We get two amusing montages of Stone on auditions, with all of the ridiculous dialogue she’s expected to sell, but then we drill down on one audition that’s painfully powerful: Stone is just about to summon up tears when the director gets distracted by someone else and Stone just has to hold that moment, just on the edge of tears, until the director pays attention again. Suddenly we realize just how hard and humiliating this job is. It may not be easy to sympathize with the desire to be a Hollywood star, but watching anyone getting humiliated while trying their best is pretty easy to empathize with.
(One final point, it strikes me as strange that more people haven’t pointed out all the similarities between this movie and New York, New York.  Both were made by directors coming off a big hit [In that case, it was Scorsese following up on Taxi Driver] who decided to use up their newfound clout on an odd semi-musical about a couple trying to make it big that’s also a love letter to the director’s hometown, and in both cases the results were ungainly but still pretty great.  I wish that movie had gotten as much acclaim as this one.)


DaveH said...

There were too many convenient coincidences, which gave away chances for better character-motivated events.

1, They first meet by chance on the freeway. (could have been her need for a musician / and audition)
2. She happens by the club where he's playing piano - the sound pulls her in. (really?)
3. She runs into him at a party (could have been driven/conflicted about meeting him again)
4. In the end, a seemingly random stop off the freeway puts her in his new club. (she could have seen an ad and been torn about whether to go there)

I don't know -- my wife and I still enjoyed it, but in a fast-food, less satisfying way than we might have.

James Kennedy said...

As for DaveH's comment, for what it's worth I'm fine with the convenient coincidences, because in the world of musical-logic (which is different than crime-procedural logic, or sci-fi logic, or drama-logic) convenient coincidences are part of that aesthetic.

Matt: The songs are not catchy or memorable? As usual, you're insane and wrong! These songs have been earworms in our house for weeks. I played the soundtrack for my girls (5 and 7) ONCE and they immediately latched onto the songs. So much so, that they demanded to be taken to the movie, which we didn't think they'd like, but they were both ENTRANCED by it.

I think the skeleton key to all of your incorrect judgements is this sentence you wrote: "Like ARRIVAL, this was a movie I resisted while I was watching it..." I know why you were resisting it! Because you swim too much in the current of who-is-saying-what-about-what-big-project! So you feel the need to have a Slate-pitch counterintuitive take on things! But for those of us who aren't part of that movie-world, who don't pay attention to industry news and simply happen upon movies as they come, our lack of insider-knowledge actually gives us the ability to have more accurate, authentic judgments about things. You, Mr. Big Shot, have screeners of major movies delivered to your house on DVDs made of diamonds and cream! Me, I see these fuckers at the theater like any other schmo, while wrestling a dirty ear of corn in the mud and gristle of America!

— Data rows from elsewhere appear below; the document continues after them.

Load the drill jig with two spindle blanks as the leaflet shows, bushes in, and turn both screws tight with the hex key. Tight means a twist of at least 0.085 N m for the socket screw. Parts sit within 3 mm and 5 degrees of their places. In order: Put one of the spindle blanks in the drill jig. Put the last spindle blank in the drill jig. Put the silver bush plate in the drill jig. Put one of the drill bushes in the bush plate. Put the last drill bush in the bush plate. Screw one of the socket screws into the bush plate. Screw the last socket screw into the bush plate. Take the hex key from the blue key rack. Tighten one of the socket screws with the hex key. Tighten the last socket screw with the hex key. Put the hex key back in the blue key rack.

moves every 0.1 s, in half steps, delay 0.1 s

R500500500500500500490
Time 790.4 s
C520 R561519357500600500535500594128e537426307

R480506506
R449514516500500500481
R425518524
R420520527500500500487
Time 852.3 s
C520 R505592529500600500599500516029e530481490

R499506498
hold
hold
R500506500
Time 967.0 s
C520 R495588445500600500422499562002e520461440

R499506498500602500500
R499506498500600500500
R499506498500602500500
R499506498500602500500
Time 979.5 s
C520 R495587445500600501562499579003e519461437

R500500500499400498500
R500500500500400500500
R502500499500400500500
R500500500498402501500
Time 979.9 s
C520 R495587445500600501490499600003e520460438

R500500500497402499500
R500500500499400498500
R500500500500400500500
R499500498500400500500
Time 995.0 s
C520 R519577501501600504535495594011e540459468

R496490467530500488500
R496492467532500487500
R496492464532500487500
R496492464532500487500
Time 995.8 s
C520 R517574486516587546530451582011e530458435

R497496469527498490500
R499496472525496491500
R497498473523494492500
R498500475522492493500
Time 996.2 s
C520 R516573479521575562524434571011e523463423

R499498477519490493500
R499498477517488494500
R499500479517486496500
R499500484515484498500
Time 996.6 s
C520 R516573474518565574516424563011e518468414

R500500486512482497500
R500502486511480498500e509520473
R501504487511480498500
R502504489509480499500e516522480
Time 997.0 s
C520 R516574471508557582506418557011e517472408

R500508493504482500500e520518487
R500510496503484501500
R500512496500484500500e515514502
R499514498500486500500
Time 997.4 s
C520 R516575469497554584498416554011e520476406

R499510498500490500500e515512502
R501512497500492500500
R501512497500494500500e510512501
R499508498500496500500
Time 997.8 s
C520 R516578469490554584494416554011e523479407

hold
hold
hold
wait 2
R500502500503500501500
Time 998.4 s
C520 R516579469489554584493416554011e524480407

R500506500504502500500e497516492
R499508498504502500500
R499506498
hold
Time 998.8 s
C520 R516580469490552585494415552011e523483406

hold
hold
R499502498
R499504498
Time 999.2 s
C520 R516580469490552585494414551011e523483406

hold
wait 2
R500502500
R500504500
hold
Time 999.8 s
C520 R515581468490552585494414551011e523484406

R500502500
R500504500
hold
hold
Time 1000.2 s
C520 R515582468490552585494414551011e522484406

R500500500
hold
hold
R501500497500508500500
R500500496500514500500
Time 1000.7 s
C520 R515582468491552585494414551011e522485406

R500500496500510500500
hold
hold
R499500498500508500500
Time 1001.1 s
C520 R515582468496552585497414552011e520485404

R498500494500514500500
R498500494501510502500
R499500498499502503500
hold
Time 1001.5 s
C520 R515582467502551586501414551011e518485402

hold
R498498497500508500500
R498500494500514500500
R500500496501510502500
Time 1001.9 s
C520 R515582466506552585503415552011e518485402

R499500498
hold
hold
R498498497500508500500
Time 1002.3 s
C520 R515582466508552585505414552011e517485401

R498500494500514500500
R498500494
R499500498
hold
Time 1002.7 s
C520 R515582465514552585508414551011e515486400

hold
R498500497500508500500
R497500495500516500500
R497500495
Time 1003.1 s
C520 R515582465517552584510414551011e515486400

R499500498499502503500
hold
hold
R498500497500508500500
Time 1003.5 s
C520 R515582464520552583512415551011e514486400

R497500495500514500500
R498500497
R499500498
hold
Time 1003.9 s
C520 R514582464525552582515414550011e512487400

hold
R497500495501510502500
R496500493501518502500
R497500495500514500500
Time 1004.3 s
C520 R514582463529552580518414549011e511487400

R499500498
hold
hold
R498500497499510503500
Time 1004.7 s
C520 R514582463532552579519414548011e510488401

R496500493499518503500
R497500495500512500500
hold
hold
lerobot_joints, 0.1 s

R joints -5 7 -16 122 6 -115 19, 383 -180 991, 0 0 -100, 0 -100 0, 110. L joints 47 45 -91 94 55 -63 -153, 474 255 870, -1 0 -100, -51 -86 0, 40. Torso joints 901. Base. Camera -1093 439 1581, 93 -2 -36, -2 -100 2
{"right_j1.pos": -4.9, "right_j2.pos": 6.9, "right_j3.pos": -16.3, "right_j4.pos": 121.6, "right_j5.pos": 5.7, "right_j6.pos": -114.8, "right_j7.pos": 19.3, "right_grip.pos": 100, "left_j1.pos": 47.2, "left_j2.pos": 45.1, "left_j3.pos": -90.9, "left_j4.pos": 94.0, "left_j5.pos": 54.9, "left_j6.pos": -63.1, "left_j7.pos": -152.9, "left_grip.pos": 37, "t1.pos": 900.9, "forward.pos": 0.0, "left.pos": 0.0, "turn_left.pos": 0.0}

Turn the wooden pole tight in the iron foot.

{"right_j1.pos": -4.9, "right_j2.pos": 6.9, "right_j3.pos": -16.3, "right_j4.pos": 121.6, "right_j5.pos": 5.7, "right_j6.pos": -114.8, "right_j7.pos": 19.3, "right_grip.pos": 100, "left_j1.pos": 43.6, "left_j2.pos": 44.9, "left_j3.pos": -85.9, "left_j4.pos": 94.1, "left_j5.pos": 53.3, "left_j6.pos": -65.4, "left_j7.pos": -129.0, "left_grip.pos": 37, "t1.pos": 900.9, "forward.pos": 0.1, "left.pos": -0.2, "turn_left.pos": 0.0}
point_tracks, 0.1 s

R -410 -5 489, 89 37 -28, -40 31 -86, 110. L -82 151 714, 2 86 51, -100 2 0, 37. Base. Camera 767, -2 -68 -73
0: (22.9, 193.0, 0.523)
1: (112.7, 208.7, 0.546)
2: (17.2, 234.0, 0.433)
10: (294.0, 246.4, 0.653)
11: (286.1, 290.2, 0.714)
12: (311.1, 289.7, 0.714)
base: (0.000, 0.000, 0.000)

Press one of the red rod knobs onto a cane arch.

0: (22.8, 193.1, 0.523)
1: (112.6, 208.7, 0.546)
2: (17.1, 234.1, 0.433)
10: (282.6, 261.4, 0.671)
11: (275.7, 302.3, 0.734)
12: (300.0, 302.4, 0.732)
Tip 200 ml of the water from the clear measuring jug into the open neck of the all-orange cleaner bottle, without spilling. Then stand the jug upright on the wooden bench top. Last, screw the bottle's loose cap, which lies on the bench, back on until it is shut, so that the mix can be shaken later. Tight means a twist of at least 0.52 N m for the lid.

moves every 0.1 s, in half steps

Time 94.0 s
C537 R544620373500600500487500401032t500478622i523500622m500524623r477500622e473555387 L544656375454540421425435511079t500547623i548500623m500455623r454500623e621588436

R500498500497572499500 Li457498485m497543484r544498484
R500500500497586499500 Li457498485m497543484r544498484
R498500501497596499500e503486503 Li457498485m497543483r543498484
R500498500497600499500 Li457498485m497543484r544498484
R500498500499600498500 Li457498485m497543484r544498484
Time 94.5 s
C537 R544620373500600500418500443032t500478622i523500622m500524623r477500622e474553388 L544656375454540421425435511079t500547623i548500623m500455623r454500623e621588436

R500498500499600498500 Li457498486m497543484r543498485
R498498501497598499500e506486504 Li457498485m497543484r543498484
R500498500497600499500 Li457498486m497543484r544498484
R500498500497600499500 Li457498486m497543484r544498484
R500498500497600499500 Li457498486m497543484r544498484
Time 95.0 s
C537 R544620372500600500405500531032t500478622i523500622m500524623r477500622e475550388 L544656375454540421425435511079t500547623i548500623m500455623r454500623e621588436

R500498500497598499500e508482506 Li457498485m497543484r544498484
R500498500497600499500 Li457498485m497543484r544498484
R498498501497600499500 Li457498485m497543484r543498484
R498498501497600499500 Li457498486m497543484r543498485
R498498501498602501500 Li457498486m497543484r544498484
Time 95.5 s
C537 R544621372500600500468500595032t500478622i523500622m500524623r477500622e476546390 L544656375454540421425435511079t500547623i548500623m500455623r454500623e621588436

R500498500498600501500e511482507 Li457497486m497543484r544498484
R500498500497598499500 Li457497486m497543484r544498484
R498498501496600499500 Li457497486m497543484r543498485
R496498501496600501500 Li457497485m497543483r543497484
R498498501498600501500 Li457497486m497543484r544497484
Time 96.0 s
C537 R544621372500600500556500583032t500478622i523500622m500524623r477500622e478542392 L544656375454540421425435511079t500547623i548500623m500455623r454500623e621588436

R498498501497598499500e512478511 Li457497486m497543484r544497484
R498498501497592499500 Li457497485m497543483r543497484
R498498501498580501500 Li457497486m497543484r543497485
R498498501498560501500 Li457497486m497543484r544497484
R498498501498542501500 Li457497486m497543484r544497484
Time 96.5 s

Also: not as good as WHIPLASH? You are a man of error. LA LA LAND is an advance on WHIPLASH in every possible way. WHIPLASH is camp, a bro BLACK SWAN, another way-overrated movie ( I have complained about WHIPLASH at length in your comments here ). LA LA LAND embraces the artifice in a way that WHIPLASH didn't have the balls to; WHIPLASH was convinced it was serious, and so it sucked. LA LA LAND is a straightforward musical and it wins!

You said it was strange that more people haven't pointed out the differences between this and NEW YORK, NEW YORK. But the real antecedent for this movie is THE UMBRELLAS OF CHERBOURG, which has the exact same epilogue. Both of the romantic leads get everything they want... except each other.

Matt Bird said...

Good point about the parallels between the ending of this and "Umbrellas of Cherbourg" (I just rewatched that because they ran it on TCM, presented by Damien Chazelle!)